Vendredi, le pape François avait envoyé un message de condoléances au petit archipel méditerranéen, où le catholicisme est religion d'Etat, un geste rarissime de la part du Saint-Siège pour une personnalité privée.

Sur place, un drapeau maltais, des fleurs et des messages ont été déposés près de la route où des inconnus ont fait exploser une puissante bombe sous la voiture de la journaliste.

"Ton stylo est plus puissant que le Semtex. Ce que tu as écrit et révélé ne peut pas être balayé par une explosion", assurait l'un des messages.

Souvent qualifiée de "Wikileaks à elle toute seule", M. Caruana Galizia, 53 ans, avait révélé certains des pans les plus sombres de la politique maltaise, s'attaquant avec virulence à des proches du Premier ministre travailliste Joseph Muscat mais aussi plus récemment au chef de l'opposition nationaliste (centre droit).

"Notre résolution aujourd'hui est que là où il y a la violence, nous oeuvrerons pour la paix, là où il y a la haine, nous oeuvrerons pour l'amour, là où règne l'injustice, nous nous battrons pour la justice, là où il y a la peur, nous oeuvrerons pour le courage", a déclaré Mgr Scicluna.

Dimanche, des milliers de Maltais étaient descendus dans les rues pour marquer leur désir d'unité après l'assassinat, dans un pays marqué par des fractures partisanes ancestrales.

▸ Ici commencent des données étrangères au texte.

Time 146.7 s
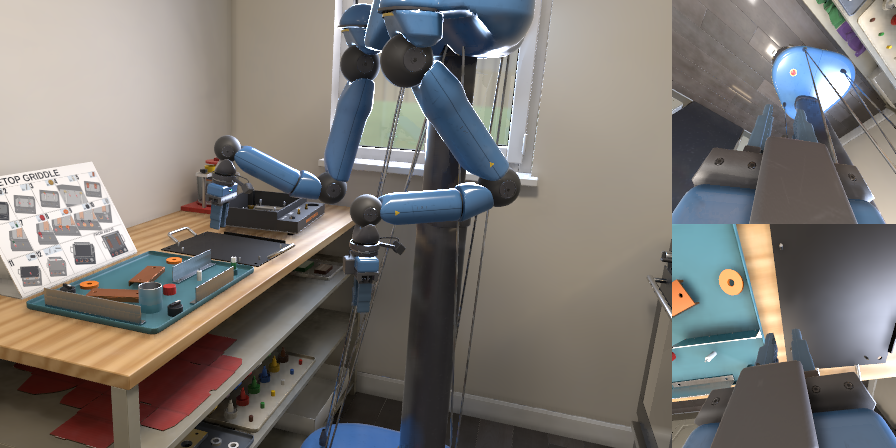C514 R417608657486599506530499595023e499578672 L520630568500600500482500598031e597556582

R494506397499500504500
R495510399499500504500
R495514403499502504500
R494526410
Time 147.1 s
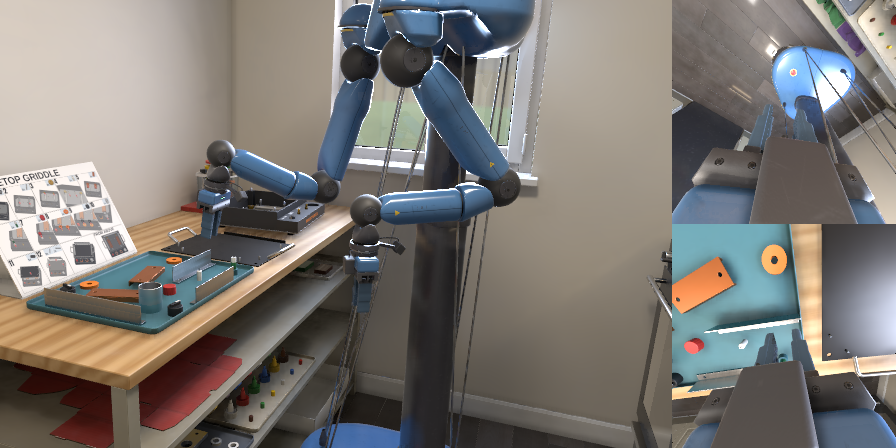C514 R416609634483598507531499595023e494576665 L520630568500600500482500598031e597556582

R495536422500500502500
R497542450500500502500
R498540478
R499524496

Mais l'absence des proches de Mme Caruana Galizia a été remarquée lundi à la messe. Dans des messages virulents sur Facebook, les trois fils de la journaliste ont accusé M. Muscat de s'être entouré d'escrocs et d'avoir créé une culture d'impunité ayant transformé Malte en "île mafia".

Les organisateurs de la manifestation de dimanche ont d'ailleurs appelé lundi les Maltais à envoyer tous un email à M. Muscat, à 15H00 précises, l'heure de l'assassinat, pour réclamer le départ du chef de la police et du ministre de la Justice.